Elizabeth Bird is currently New York Public Library's Youth Materials Collections Specialist. She has served on Newbery, written for Horn Book, and has done other lovely little things that she'd love to tell you about but that she's sure you'd find more interesting to hear of in person. Her opinions are her own and do not reflect those of NYPL, SLJ, or any of the other acronyms you might be able to name. Follow her on Twitter: @fuseeight.

Comments

  1. DaNae says:

    My favorite Wilder. Anyone else’s hands feel raw? All those corn husks.

  2. rams says:

    Glad there are more Long Winter fans (pssst — hay, not corn husks.) Also the book where Ma really shines. To a child, Ma is the spoilsport and Pa is the Master of Revels. Here, however, Pa actually has a mini-breakdown, leaping up to shout at a blizzard, while Ma sets a daily routine that acts as a splint to hobble everyone through till spring .Anyone looking for something to object to will have to settle for Almanzo rubbing snow on frostbite…

  3. Louise says:

    I still remember reading this on the beach at my grandparents’ summer camp, in the middle of July, and shivering. The writing is so vivid!

    I agree, rams – Ma is definitely the heroine of this story.

  4. Erika says:

    A relative gave my daughter The Long Winter a few years ago–except she gave the new edition, with that horrible cover and no Williams illustrations inside. I gave it away when we moved and bought her the real one.

    What were they thinking? That cover has nothing to do with the plot or mood of the book–and if you look closely, it looks like the girls are wearing cotton dresses, which they probably wouldn’t have been.

  5. Betsy says:

    Once I had a toddler and two infants in the house, I began dreading my own “long winters.” I’d always remember Ma and buckle down to the work at hand :-)

  6. Sondy says:

    This was my husband’s favorite of the Wilder books as a kid (which I hadn’t read).
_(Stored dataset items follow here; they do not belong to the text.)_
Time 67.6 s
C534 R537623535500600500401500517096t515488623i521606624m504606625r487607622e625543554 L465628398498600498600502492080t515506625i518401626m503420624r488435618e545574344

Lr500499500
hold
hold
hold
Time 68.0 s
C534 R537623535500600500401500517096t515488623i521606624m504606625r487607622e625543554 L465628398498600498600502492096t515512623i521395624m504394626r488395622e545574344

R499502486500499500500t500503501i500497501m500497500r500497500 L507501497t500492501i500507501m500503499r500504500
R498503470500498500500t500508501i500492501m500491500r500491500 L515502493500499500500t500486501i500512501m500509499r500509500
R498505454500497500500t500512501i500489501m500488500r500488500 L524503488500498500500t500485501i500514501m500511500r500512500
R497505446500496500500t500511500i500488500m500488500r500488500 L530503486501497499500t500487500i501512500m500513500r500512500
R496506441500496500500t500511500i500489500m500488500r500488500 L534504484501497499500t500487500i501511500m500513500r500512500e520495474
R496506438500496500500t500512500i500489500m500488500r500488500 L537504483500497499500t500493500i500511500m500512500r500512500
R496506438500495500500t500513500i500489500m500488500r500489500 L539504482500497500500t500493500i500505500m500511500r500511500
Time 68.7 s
He read them aloud to our son and talked about how Almanzo and Cap “save the town.” I was real disappointed to find out they just did it for money, and they could have used their own seed corn if they were going to save the town! But I still really enjoyed him reading it every night. That was one I couldn’t stand to miss.
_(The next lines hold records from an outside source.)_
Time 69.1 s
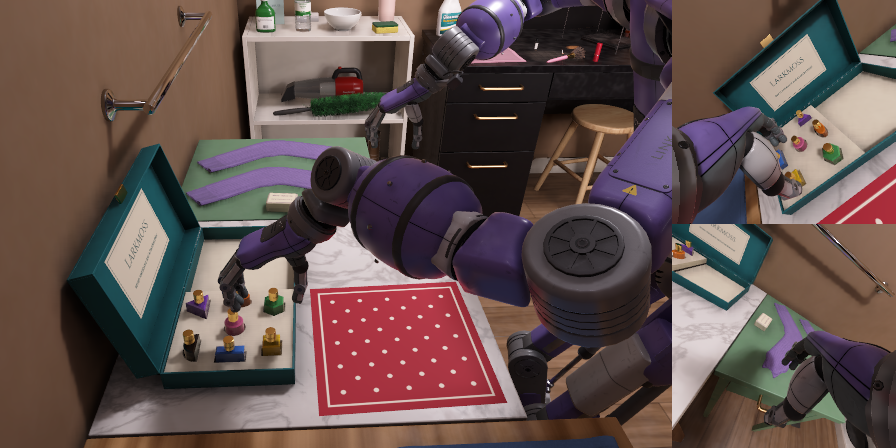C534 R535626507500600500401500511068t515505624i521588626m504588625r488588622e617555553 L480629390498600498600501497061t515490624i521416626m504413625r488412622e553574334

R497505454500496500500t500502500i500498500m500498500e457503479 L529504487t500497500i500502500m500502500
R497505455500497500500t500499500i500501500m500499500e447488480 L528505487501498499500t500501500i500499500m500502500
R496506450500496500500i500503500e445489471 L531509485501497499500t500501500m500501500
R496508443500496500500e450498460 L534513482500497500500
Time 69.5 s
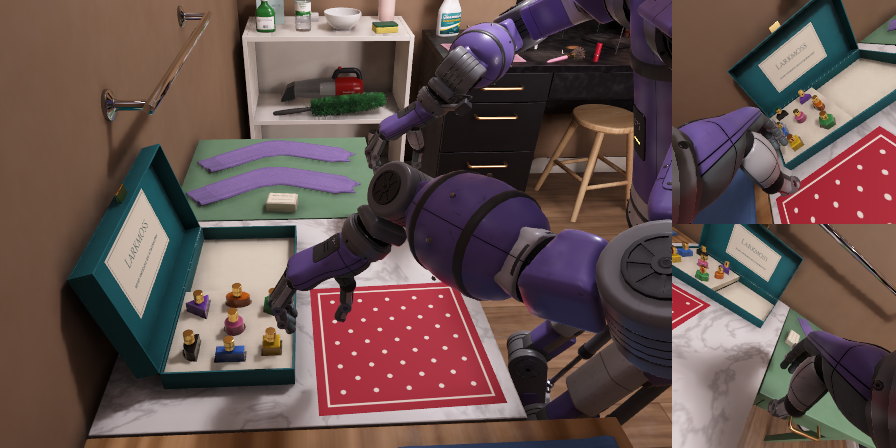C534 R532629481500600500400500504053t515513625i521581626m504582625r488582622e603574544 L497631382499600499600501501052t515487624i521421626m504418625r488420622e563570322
  7. Oh, my goodness! These posts are making me want to reread these books (not just the Little House series, but the other books in the polls as well), and I really can’t do that right now.

  8. Genevieve says:

    I don’t think it was as bad as that, Sondy – Almanzo didn’t want to use his own seed corn if he had another option, because without it to plant in the spring, he’d have nothing to farm. But he still went out with Cap to find food for people in town who were going without, and he didn’t have to do that, since he had enough to eat for the winter. I don’t think he did it for the money at all (in fact, I thought they didn’t end up taking any money for it?).
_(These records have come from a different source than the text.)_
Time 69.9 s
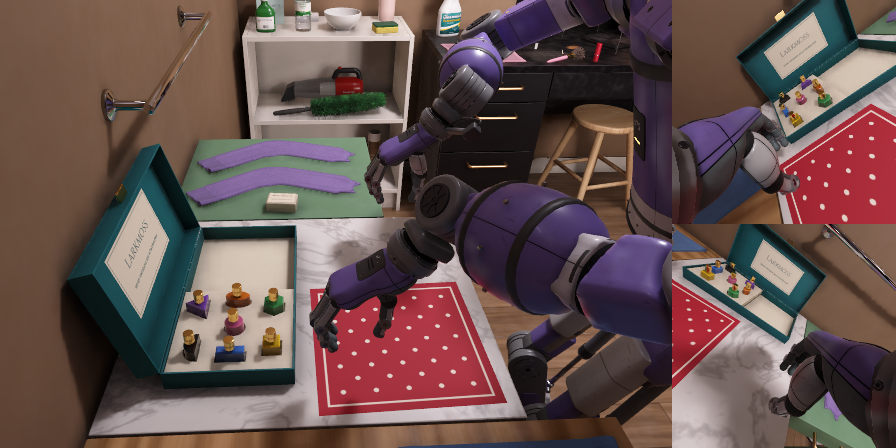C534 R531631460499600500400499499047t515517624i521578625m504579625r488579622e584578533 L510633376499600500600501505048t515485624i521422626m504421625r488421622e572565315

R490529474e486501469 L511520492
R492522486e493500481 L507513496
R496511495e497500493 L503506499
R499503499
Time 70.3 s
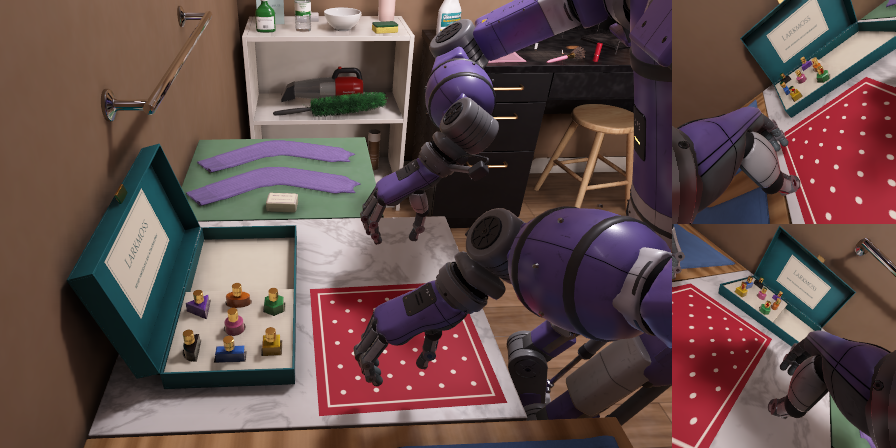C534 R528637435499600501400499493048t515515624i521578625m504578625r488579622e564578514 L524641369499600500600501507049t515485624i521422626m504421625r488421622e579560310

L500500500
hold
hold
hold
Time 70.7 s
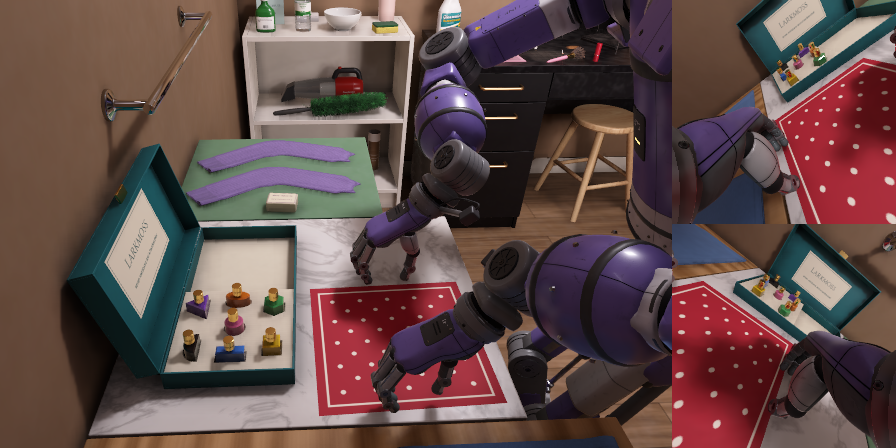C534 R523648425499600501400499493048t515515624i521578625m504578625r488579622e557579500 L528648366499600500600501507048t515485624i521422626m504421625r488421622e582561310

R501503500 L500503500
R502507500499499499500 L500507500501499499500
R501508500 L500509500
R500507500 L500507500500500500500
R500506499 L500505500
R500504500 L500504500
  9. Oh, it didn’t make the last list? It was one of my favorites of the series, too! (This and On the Banks of Plum Creek). I didn’t vote for any Wilders either time, but if I HAD, I would have given this one the boost!

  10. Genevieve says:

    Always my favorite of the series, definitely.

  11. Jeanne says:

    Helen Sewell did the illustration in the top edition. I like her stuff. She did illustrations for a lot of my favorite books.